Defendant filed a general demurrer and filed special exceptions as follows: "And defendant specially excepts to said petition because (1) it does not allege that the legal or equitable title to the engine and other machinery was ever in plaintiff; (2) it appears from said petition that plaintiff was merely an agent or broker, and hence has no such right of action as claimed against defendant, of which exceptions defendant prays judgment." The demurrer and special exceptions were overruled. Defendant also filed plea of general denial and cross-action for damages occasioned by delay in making delivery of the engine. To this cross-action the court sustained exceptions urged by the plaintiff, and upon trial peremptorily instructed the jury to return a verdict for plaintiff, which was accordingly done.

By proper assignment of error appellant complains of the action of the court in overruling defendant's general demurrer and special exceptions, and contends as a proposition that A. M. Lockett Co., Limited, was merely the agent of the I. E. Greenwald Company, and was therefore not the proper party to bring this action. Our Supreme Court, speaking through Judge Brown, says: "The general rule is that one who contracts as agent cannot maintain an action in his own name and right upon the contract. * * * To this general rule there are four exceptions generally recognized by the courts and text-writers: First, where the agent contracts in his own name; second, where the agent does not disclose his principal, who is unknown; third, where by the usages of trade the agent is authorized to act as owner of the property; fourth, where the agent has an interest in the subject-matter of the contract, and in this case, whether he professed to act as agent or not." Tinsley v. Dowell, 87 Tex. 23, 26 S.W. 946.

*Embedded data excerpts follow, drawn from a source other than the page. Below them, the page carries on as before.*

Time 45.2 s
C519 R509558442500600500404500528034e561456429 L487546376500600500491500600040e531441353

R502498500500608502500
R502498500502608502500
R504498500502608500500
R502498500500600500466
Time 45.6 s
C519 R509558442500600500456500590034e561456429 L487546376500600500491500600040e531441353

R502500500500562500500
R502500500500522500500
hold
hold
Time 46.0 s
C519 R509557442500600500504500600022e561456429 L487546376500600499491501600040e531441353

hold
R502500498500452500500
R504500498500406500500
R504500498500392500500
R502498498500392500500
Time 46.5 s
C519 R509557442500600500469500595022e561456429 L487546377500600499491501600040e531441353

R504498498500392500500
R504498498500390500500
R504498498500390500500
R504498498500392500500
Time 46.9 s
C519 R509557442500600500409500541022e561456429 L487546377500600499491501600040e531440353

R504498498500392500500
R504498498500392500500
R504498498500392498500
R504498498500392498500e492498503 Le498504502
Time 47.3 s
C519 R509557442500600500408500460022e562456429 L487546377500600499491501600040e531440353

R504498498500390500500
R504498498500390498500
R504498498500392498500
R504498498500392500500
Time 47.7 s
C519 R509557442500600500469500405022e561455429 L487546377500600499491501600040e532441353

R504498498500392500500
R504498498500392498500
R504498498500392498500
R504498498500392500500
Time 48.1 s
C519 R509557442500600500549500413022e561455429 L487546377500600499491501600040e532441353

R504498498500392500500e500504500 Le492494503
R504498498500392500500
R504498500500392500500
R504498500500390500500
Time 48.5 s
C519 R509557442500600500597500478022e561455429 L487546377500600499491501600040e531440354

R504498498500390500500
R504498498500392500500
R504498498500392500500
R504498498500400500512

As in the case just cited, plaintiff's case cannot in any way be said to fall within the second or third exceptions, and to sustain its right to sue it must bring itself within the first or fourth exceptions, or both. The inquiry then is whether the plaintiff contracted in its own name, or whether it had such an interest in the subject-matter of controversy as would authorize it to bring the suit. It is evident from the contract that the plaintiff is not bound because it does not promise anything, and, unless both plaintiff and defendant are bound so that an action could be maintained by either against the other for a breach, neither will be bound. We think this proposition axiomatic, not admitting of being overthrown so long as the law requires something of value as a consideration for a contract. In the contract plaintiff merely recommends certain machinery, which is to be manufactured and delivered to defendant by another, and quotes a price. Construing the contract, therefore, the plaintiff, having made no promise, is not bound, and, not being bound, it follows that the defendant's promise rests on nothing, and is not bound; the contract as between them being void. As said in Tinsley v. Dowell, supra: "Generally, it is necessary that a contract should be mutually binding upon both parties in order to sustain an action by one for its enforcement, or for damages for its breach." From the contract itself it appears that the only promise is the one made on the part of the manufacturers and the defendant; the proposition submitted being as follows: "The manufacturers promised shipment of this material within 90 days of receipt of full information, the fulfillment of this promise being contingent upon strikes, accidents, and delays beyond their control." This promise was the one accepted by the defendant, the fulfillment of which being upon the manufacturer, who in the instant case is I. E. Greenwald Company, and not plaintiff, and therefore the plaintiff, not having promised and not being bound, would not be liable for damages for any breach of the contract by I. E. Greenwald Company. It follows from what has been said that plaintiff's case does not come within the first exception.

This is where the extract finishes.